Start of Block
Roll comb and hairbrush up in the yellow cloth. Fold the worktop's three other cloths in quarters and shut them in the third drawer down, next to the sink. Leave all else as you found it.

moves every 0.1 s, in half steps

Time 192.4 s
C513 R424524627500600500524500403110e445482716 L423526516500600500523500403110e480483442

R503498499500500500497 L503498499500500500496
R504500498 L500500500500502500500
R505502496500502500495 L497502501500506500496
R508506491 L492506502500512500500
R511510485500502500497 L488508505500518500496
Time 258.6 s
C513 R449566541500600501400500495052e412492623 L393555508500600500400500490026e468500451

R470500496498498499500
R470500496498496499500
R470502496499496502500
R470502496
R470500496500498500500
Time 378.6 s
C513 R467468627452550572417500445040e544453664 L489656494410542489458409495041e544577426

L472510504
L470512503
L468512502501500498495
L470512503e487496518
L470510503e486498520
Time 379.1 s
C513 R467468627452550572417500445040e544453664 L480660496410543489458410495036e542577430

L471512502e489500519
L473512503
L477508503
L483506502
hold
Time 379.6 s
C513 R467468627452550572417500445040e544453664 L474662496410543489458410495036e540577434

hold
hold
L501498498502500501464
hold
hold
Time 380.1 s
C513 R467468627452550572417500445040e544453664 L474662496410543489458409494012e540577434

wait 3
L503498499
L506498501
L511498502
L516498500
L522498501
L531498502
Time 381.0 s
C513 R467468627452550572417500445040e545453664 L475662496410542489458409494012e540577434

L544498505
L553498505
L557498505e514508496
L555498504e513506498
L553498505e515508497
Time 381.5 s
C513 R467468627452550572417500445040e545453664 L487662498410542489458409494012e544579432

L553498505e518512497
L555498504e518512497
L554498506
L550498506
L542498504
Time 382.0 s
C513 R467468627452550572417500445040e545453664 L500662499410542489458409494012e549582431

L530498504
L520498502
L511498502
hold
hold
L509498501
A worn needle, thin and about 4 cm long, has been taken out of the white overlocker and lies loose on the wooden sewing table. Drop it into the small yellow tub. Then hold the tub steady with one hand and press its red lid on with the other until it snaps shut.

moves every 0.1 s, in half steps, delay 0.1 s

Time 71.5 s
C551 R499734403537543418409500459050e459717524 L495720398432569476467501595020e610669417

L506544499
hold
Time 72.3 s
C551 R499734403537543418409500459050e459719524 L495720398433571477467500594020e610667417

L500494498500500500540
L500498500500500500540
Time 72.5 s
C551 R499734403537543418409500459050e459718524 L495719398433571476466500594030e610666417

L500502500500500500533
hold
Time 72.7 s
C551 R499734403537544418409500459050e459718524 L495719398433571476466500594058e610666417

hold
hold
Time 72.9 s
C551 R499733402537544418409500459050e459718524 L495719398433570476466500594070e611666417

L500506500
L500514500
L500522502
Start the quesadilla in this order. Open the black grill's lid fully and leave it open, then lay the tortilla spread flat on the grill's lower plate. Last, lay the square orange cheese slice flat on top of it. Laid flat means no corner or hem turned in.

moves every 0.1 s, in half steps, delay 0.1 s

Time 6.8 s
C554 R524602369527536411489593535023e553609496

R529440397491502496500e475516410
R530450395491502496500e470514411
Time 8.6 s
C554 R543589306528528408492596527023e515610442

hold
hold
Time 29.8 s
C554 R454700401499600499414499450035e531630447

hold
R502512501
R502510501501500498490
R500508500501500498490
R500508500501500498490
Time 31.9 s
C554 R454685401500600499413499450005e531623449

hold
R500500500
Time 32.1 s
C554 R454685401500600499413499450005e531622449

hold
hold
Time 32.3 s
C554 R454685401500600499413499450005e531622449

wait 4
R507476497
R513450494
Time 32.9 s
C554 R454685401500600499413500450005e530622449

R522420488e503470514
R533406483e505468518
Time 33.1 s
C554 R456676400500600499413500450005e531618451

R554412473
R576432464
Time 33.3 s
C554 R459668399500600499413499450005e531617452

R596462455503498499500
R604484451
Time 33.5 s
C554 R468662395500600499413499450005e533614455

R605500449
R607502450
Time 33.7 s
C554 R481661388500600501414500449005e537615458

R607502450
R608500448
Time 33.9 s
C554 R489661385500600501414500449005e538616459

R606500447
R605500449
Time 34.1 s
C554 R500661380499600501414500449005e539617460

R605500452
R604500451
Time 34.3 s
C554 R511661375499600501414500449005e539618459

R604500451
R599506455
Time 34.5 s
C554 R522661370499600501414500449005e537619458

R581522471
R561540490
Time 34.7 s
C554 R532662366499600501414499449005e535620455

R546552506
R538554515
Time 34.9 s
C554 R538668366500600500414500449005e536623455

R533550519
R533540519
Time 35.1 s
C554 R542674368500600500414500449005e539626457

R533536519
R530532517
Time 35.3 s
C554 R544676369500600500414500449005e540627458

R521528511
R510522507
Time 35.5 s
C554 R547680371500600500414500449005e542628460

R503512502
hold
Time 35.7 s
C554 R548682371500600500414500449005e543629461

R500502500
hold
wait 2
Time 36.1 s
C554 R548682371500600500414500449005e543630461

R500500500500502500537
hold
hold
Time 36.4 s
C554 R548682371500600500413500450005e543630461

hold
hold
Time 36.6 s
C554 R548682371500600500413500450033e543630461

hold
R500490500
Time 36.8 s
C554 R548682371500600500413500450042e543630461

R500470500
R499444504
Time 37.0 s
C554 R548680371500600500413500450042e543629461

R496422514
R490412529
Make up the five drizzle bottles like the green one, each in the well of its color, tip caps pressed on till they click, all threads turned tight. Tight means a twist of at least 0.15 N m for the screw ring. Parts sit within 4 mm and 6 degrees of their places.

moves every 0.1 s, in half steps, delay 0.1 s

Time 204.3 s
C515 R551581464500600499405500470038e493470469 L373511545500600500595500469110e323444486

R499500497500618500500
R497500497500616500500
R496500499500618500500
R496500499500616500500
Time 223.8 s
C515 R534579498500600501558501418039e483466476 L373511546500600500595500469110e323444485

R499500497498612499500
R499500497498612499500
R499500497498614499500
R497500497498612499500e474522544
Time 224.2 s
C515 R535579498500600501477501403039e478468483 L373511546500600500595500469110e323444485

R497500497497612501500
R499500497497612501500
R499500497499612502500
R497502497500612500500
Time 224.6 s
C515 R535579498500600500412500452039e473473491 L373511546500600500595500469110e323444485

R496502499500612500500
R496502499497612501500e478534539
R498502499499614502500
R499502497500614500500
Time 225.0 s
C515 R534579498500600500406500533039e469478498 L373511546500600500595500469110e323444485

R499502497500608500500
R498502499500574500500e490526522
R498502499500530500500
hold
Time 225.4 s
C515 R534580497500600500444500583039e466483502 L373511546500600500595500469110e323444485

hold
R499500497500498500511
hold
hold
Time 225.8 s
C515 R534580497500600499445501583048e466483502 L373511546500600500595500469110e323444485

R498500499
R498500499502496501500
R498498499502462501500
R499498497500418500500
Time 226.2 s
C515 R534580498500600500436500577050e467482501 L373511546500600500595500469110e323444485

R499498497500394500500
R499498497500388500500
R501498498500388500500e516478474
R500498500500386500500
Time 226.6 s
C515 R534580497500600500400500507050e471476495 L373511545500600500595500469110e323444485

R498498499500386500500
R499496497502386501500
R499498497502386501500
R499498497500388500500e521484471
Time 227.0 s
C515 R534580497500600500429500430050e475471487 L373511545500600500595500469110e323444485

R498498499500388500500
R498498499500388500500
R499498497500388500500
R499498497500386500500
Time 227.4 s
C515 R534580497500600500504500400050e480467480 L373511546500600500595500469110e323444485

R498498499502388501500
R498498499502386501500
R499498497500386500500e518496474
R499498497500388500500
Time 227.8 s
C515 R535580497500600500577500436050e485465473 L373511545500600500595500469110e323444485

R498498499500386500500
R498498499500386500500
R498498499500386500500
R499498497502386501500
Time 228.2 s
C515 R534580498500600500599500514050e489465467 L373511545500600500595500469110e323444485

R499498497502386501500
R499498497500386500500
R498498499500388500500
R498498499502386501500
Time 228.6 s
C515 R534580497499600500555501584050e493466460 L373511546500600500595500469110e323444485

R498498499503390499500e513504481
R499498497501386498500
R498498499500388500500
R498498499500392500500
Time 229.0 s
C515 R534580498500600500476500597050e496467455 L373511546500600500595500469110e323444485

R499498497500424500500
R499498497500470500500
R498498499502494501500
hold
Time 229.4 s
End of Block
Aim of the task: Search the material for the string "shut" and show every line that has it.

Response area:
Roll comb and hairbrush up in the yellow cloth. Fold the worktop's three other cloths in quarters and shut them in the third drawer down, next to the sink. Leave all else as you found it.
A worn needle, thin and about 4 cm long, has been taken out of the white overlocker and lies loose on the wooden sewing table. Drop it into the small yellow tub. Then hold the tub steady with one hand and press its red lid on with the other until it snaps shut.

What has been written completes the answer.